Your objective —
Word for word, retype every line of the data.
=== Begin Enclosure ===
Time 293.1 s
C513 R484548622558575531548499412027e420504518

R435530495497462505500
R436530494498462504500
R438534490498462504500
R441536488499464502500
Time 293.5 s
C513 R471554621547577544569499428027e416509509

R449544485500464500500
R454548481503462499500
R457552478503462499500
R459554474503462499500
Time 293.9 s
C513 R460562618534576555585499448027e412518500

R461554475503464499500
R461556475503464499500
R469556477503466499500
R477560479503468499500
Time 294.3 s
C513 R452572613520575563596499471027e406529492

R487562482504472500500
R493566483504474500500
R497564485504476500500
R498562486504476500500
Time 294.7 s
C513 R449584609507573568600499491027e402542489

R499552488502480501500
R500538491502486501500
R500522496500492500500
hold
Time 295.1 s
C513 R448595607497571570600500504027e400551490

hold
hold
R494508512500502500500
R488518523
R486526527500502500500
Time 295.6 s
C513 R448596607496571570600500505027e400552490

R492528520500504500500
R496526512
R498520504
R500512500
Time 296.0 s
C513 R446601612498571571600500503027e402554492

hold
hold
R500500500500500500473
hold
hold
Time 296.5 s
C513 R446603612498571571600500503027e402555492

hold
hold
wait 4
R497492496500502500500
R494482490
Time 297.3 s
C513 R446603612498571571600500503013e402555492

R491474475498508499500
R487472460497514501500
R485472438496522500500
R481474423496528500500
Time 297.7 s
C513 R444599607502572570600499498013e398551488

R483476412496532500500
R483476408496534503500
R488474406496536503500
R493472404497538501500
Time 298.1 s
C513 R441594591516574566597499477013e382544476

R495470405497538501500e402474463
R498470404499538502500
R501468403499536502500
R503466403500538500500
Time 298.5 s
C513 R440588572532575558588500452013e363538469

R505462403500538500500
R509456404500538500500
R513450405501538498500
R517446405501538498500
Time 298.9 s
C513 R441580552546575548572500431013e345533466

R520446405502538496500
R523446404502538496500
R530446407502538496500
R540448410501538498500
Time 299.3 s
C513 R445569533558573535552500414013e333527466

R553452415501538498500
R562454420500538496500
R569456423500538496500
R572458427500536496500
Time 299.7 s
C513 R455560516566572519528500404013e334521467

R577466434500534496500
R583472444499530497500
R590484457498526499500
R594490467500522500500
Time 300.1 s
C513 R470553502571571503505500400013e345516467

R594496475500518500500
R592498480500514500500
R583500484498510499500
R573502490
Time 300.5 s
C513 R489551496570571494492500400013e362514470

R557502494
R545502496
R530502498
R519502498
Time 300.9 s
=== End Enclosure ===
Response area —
Time 293.1 s
C513 R484548622558575531548499412027e420504518

R435530495497462505500
R436530494498462504500
R438534490498462504500
R441536488499464502500
Time 293.5 s
C513 R471554621547577544569499428027e416509509

R449544485500464500500
R454548481503462499500
R457552478503462499500
R459554474503462499500
Time 293.9 s
C513 R460562618534576555585499448027e412518500

R461554475503464499500
R461556475503464499500
R469556477503466499500
R477560479503468499500
Time 294.3 s
C513 R452572613520575563596499471027e406529492

R487562482504472500500
R493566483504474500500
R497564485504476500500
R498562486504476500500
Time 294.7 s
C513 R449584609507573568600499491027e402542489

R499552488502480501500
R500538491502486501500
R500522496500492500500
hold
Time 295.1 s
C513 R448595607497571570600500504027e400551490

hold
hold
R494508512500502500500
R488518523
R486526527500502500500
Time 295.6 s
C513 R448596607496571570600500505027e400552490

R492528520500504500500
R496526512
R498520504
R500512500
Time 296.0 s
C513 R446601612498571571600500503027e402554492

hold
hold
R500500500500500500473
hold
hold
Time 296.5 s
C513 R446603612498571571600500503027e402555492

hold
hold
wait 4
R497492496500502500500
R494482490
Time 297.3 s
C513 R446603612498571571600500503013e402555492

R491474475498508499500
R487472460497514501500
R485472438496522500500
R481474423496528500500
Time 297.7 s
C513 R444599607502572570600499498013e398551488

R483476412496532500500
R483476408496534503500
R488474406496536503500
R493472404497538501500
Time 298.1 s
C513 R441594591516574566597499477013e382544476

R495470405497538501500e402474463
R498470404499538502500
R501468403499536502500
R503466403500538500500
Time 298.5 s
C513 R440588572532575558588500452013e363538469

R505462403500538500500
R509456404500538500500
R513450405501538498500
R517446405501538498500
Time 298.9 s
C513 R441580552546575548572500431013e345533466

R520446405502538496500
R523446404502538496500
R530446407502538496500
R540448410501538498500
Time 299.3 s
C513 R445569533558573535552500414013e333527466

R553452415501538498500
R562454420500538496500
R569456423500538496500
R572458427500536496500
Time 299.7 s
C513 R455560516566572519528500404013e334521467

R577466434500534496500
R583472444499530497500
R590484457498526499500
R594490467500522500500
Time 300.1 s
C513 R470553502571571503505500400013e345516467

R594496475500518500500
R592498480500514500500
R583500484498510499500
R573502490
Time 300.5 s
C513 R489551496570571494492500400013e362514470

R557502494
R545502496
R530502498
R519502498
Time 300.9 s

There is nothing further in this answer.